竹内昌彦さん(79)。岡山盲学校の元教頭で、点字ブロックの普及活動を続けています。7年前からは、アジアの目の不自由な子供たちの手術費用を支援する活動を始めました。

(丸内志織ちゃん)
「まだ見えるようになる希望がある子供たちを助けているところなど、尊敬します」

(丸内陽仁君)
「助けられる人に思い切り手を尽くすところ」

竹内さんの親衛隊になった兄妹は、壊れた点字ブロックの修理もしてほしいと・・・。

*写真撮る丸内陽仁君
「竹内さんに知らせて、修理してくださいと頼む」

点字ブロックの上や近くにものを置かないようにと、県議会議員にお願いにも行きました。

(丸内陽仁君)
「白杖(はくじょう)が引っ掛かると、目が見えない人は取るのが大変。自転車はなるべく点字ブロックの周りに置かないようにしてほしい」

盲導犬と暮らす人や、点字ブロックが必要な視覚障害者のために、2人は、行動を起こさずにはいられなくなりました。

(竹内昌彦さん)
「これ何か書いてある?」
(丸内陽仁君)
「ブライトニングファンデ」
(竹内昌彦さん)
「こっちは?」
(丸内陽仁君)
「ホワイトニングエッセンス。チューブ状のファンデですね」

7月、岡山市で行われた視覚障害者のためのスキンケアセミナーです。丸内兄妹は、ボランティアで参加しました。

(丸内志織ちゃん)「もうちょっと」
(鈴木鈴子さん)「こっち?」

(インストラクター)
「優しく、お顔をひよこだと思って」
(丸内陽仁君)
「ひよこ、もうちょっと優しく」
(竹内昌彦さん)
「うちのひよこ強い」
(丸内陽仁君)
「竹内先生のひよこじゃなくて一般的なひよこ」
(竹内昌彦さん)
「ダチョウのひよこ」

(竹内昌彦さん)
「障害のある人にすっと自然に接していける感覚、これを育てていってくれたらみんな喜ぶ、それが優しくて温かで、かわいくていい。

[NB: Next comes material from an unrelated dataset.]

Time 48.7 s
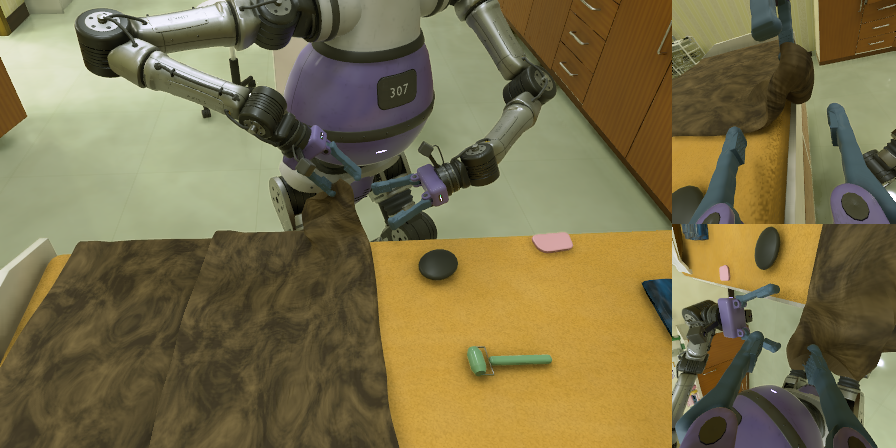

立派な日本人になると思う」

(鈴木鈴子さん)
「私だけではなく、他の視覚障害の人たちにもどんどん役に立つ人になる。このまま大きくなってほしい」

目が不自由な2人との出会いが兄弟の原動力なのです。

(丸内陽仁君)
「たくさんの人が一瞬で笑顔になれるような人間になりたい。ごみが一つもないような環境作るまで、やめない」

(丸内志織ちゃん)
「目が見えるから、見えないからという差別がなくなり、助け合える社会になったらめっちゃいい、絶対なる、して見せる!」

誰もが、安心して歩ける街に・・・。若い力がそんな未来を拓いていきます。